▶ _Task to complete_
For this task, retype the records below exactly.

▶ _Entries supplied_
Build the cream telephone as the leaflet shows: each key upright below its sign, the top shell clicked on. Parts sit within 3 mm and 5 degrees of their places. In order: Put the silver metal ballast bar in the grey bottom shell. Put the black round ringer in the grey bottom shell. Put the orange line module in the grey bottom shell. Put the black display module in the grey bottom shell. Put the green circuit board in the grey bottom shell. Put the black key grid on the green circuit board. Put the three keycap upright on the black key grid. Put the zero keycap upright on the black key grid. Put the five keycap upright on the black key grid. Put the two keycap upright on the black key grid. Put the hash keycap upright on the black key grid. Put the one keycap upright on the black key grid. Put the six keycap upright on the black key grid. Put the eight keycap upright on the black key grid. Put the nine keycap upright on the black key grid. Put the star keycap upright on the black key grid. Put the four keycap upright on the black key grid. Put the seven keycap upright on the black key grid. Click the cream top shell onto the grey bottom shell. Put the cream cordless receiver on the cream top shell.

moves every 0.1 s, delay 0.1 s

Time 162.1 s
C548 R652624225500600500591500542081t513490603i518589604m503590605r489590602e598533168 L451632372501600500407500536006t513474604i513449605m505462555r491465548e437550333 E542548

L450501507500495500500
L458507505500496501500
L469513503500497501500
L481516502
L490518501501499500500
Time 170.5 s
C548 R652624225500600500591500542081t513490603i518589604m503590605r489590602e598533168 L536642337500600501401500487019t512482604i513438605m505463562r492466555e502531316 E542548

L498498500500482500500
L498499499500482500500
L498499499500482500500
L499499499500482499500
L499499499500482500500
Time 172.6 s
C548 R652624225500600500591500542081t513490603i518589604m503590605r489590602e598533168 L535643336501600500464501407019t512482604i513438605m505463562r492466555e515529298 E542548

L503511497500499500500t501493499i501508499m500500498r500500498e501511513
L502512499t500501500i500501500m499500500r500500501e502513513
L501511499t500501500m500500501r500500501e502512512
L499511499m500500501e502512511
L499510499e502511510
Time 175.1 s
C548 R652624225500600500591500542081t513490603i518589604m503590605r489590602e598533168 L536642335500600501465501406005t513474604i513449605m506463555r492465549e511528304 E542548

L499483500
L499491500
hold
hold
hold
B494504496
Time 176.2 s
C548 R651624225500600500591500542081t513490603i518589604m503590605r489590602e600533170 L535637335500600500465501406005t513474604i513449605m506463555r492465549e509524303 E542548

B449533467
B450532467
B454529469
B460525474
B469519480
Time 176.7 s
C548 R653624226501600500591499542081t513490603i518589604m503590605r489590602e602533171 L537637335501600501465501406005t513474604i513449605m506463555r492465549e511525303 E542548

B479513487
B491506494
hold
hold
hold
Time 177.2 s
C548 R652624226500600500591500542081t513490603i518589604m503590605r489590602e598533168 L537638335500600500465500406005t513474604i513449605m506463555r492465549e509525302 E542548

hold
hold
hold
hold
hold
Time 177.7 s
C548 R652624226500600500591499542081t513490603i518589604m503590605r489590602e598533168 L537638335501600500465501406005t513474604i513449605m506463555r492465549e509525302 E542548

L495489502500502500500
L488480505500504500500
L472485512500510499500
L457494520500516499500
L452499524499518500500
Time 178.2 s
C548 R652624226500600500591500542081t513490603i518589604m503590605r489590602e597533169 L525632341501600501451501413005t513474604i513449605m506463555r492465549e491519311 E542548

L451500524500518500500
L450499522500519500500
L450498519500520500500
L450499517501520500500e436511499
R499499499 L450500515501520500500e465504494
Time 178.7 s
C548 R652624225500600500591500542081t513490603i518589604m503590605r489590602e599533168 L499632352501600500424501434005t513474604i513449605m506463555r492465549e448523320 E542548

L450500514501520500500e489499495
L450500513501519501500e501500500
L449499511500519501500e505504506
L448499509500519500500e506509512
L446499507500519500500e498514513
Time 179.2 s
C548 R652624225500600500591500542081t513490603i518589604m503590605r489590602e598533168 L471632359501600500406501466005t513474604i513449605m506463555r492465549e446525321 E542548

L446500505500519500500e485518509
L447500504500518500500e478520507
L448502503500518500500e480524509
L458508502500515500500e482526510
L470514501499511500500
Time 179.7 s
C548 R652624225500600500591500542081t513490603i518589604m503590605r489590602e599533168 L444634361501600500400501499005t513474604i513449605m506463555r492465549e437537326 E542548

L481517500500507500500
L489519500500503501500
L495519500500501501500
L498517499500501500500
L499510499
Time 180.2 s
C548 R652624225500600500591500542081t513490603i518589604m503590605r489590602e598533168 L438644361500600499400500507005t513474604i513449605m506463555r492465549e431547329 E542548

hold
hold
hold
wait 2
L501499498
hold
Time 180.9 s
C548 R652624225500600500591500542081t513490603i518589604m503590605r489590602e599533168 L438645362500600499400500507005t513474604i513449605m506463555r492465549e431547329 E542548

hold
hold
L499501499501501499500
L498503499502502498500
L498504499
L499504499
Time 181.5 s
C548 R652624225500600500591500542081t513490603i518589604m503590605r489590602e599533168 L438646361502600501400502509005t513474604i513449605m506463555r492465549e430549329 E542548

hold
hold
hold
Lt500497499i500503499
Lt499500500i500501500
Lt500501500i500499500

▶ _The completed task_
Build the cream telephone as the leaflet shows: each key upright below its sign, the top shell clicked on. Parts sit within 3 mm and 5 degrees of their places. In order: Put the silver metal ballast bar in the grey bottom shell. Put the black round ringer in the grey bottom shell. Put the orange line module in the grey bottom shell. Put the black display module in the grey bottom shell. Put the green circuit board in the grey bottom shell. Put the black key grid on the green circuit board. Put the three keycap upright on the black key grid. Put the zero keycap upright on the black key grid. Put the five keycap upright on the black key grid. Put the two keycap upright on the black key grid. Put the hash keycap upright on the black key grid. Put the one keycap upright on the black key grid. Put the six keycap upright on the black key grid. Put the eight keycap upright on the black key grid. Put the nine keycap upright on the black key grid. Put the star keycap upright on the black key grid. Put the four keycap upright on the black key grid. Put the seven keycap upright on the black key grid. Click the cream top shell onto the grey bottom shell. Put the cream cordless receiver on the cream top shell.

moves every 0.1 s, delay 0.1 s

Time 162.1 s
C548 R652624225500600500591500542081t513490603i518589604m503590605r489590602e598533168 L451632372501600500407500536006t513474604i513449605m505462555r491465548e437550333 E542548

L450501507500495500500
L458507505500496501500
L469513503500497501500
L481516502
L490518501501499500500
Time 170.5 s
C548 R652624225500600500591500542081t513490603i518589604m503590605r489590602e598533168 L536642337500600501401500487019t512482604i513438605m505463562r492466555e502531316 E542548

L498498500500482500500
L498499499500482500500
L498499499500482500500
L499499499500482499500
L499499499500482500500
Time 172.6 s
C548 R652624225500600500591500542081t513490603i518589604m503590605r489590602e598533168 L535643336501600500464501407019t512482604i513438605m505463562r492466555e515529298 E542548

L503511497500499500500t501493499i501508499m500500498r500500498e501511513
L502512499t500501500i500501500m499500500r500500501e502513513
L501511499t500501500m500500501r500500501e502512512
L499511499m500500501e502512511
L499510499e502511510
Time 175.1 s
C548 R652624225500600500591500542081t513490603i518589604m503590605r489590602e598533168 L536642335500600501465501406005t513474604i513449605m506463555r492465549e511528304 E542548

L499483500
L499491500
hold
hold
hold
B494504496
Time 176.2 s
C548 R651624225500600500591500542081t513490603i518589604m503590605r489590602e600533170 L535637335500600500465501406005t513474604i513449605m506463555r492465549e509524303 E542548

B449533467
B450532467
B454529469
B460525474
B469519480
Time 176.7 s
C548 R653624226501600500591499542081t513490603i518589604m503590605r489590602e602533171 L537637335501600501465501406005t513474604i513449605m506463555r492465549e511525303 E542548

B479513487
B491506494
hold
hold
hold
Time 177.2 s
C548 R652624226500600500591500542081t513490603i518589604m503590605r489590602e598533168 L537638335500600500465500406005t513474604i513449605m506463555r492465549e509525302 E542548

hold
hold
hold
hold
hold
Time 177.7 s
C548 R652624226500600500591499542081t513490603i518589604m503590605r489590602e598533168 L537638335501600500465501406005t513474604i513449605m506463555r492465549e509525302 E542548

L495489502500502500500
L488480505500504500500
L472485512500510499500
L457494520500516499500
L452499524499518500500
Time 178.2 s
C548 R652624226500600500591500542081t513490603i518589604m503590605r489590602e597533169 L525632341501600501451501413005t513474604i513449605m506463555r492465549e491519311 E542548

L451500524500518500500
L450499522500519500500
L450498519500520500500
L450499517501520500500e436511499
R499499499 L450500515501520500500e465504494
Time 178.7 s
C548 R652624225500600500591500542081t513490603i518589604m503590605r489590602e599533168 L499632352501600500424501434005t513474604i513449605m506463555r492465549e448523320 E542548

L450500514501520500500e489499495
L450500513501519501500e501500500
L449499511500519501500e505504506
L448499509500519500500e506509512
L446499507500519500500e498514513
Time 179.2 s
C548 R652624225500600500591500542081t513490603i518589604m503590605r489590602e598533168 L471632359501600500406501466005t513474604i513449605m506463555r492465549e446525321 E542548

L446500505500519500500e485518509
L447500504500518500500e478520507
L448502503500518500500e480524509
L458508502500515500500e482526510
L470514501499511500500
Time 179.7 s
C548 R652624225500600500591500542081t513490603i518589604m503590605r489590602e599533168 L444634361501600500400501499005t513474604i513449605m506463555r492465549e437537326 E542548

L481517500500507500500
L489519500500503501500
L495519500500501501500
L498517499500501500500
L499510499
Time 180.2 s
C548 R652624225500600500591500542081t513490603i518589604m503590605r489590602e598533168 L438644361500600499400500507005t513474604i513449605m506463555r492465549e431547329 E542548

hold
hold
hold
wait 2
L501499498
hold
Time 180.9 s
C548 R652624225500600500591500542081t513490603i518589604m503590605r489590602e599533168 L438645362500600499400500507005t513474604i513449605m506463555r492465549e431547329 E542548

hold
hold
L499501499501501499500
L498503499502502498500
L498504499
L499504499
Time 181.5 s
C548 R652624225500600500591500542081t513490603i518589604m503590605r489590602e599533168 L438646361502600501400502509005t513474604i513449605m506463555r492465549e430549329 E542548

hold
hold
hold
Lt500497499i500503499
Lt499500500i500501500
Lt500501500i500499500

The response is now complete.